The development of ‘seed-aware’ methods is ongoing work (see the Roadmap), and for now only a few methods and seed-types have a ‘seed-aware’ method.

An extensive set of benchmarks is under development at http://peterhickey.org/BenchmarkingDelayedMatrixStats/.

5 Delayed operations

A key feature of a DelayedArray is the ability to register ‘delayed operations’. For example, let’s compute sin(dm_matrix):

system.time(sin_dm_matrix <- sin(dm_matrix))
#>    user  system elapsed 
#>       0       0       0

This instantaneous because the operation is not actually performed, rather it is registered and only performed when the object is realized. All methods in DelayedMatrixStats will correctly realise these delayed operations before computing the final result. For example, let’s compute
colSums2(sin_dm_matrix) and compare check we get the correct answer:

all.equal(colSums2(sin_dm_matrix), colSums(sin(as.matrix(dm_matrix))))
#> [1] TRUE

6 Roadmap

The initial version of DelayedMatrixStats provides complete coverage of the matrixStats column-wise and row-wise API⁴, allowing package developers to use these functions with DelayedMatrix objects as well as with ordinary matrix objects. This should simplify package development and assist authors to support to their software for large datasets stored in disk-backed data structures such as HDF5Array. Such large datasets are increasingly common with the rise of single-cell genomics.

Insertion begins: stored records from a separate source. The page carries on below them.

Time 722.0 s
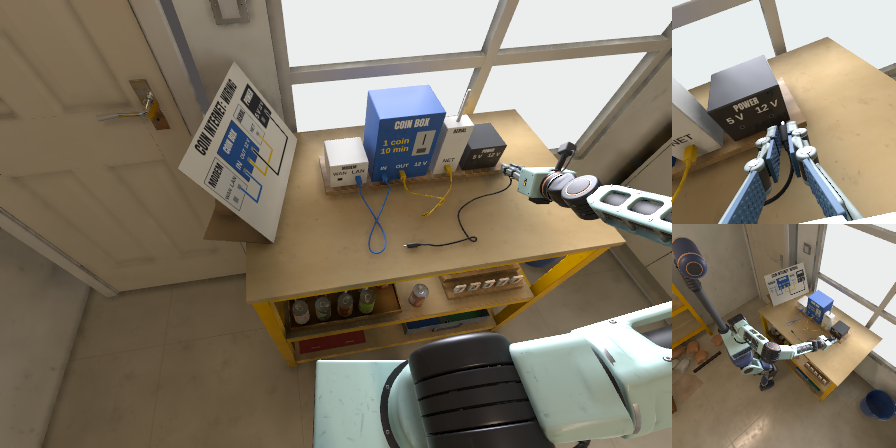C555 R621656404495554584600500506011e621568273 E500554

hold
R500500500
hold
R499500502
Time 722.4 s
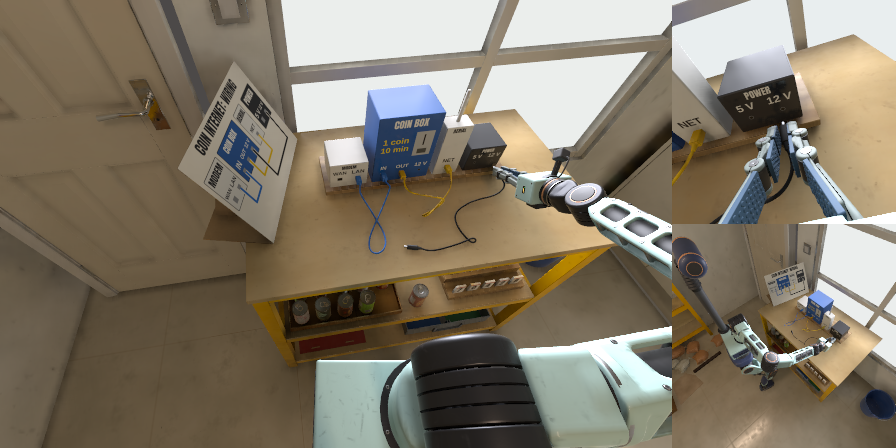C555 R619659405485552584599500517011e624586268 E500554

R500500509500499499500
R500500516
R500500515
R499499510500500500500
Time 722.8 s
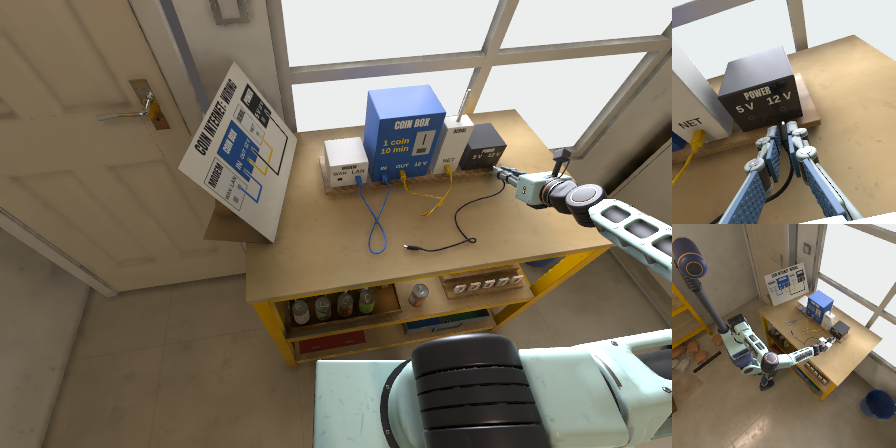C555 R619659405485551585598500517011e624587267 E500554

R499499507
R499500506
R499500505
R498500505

Future releases of DelayedMatrixStats will improve the performance of these methods, specifically by developing additional ‘seed-aware’ methods. The plan is to prioritise commonly used methods (e.g.,
colMeans2()/rowMeans2(), colSums2()/rowSums2(), etc.) and the development of ‘seed-aware’ methods for the HDF5Matrix class. To do so, we will leverage the beachmat package. Proof-of-concept code has shown that this can greatly increase the performance when analysing such disk-backed data.

Importantly, all package developers using methods from DelayedMatrixStats will immediately gain from performance improvements to these low-level routines. By using DelayedMatrixStats, package developers will be able to focus on higher level programming tasks and address important scientific questions and technological challenges in high-throughput biology.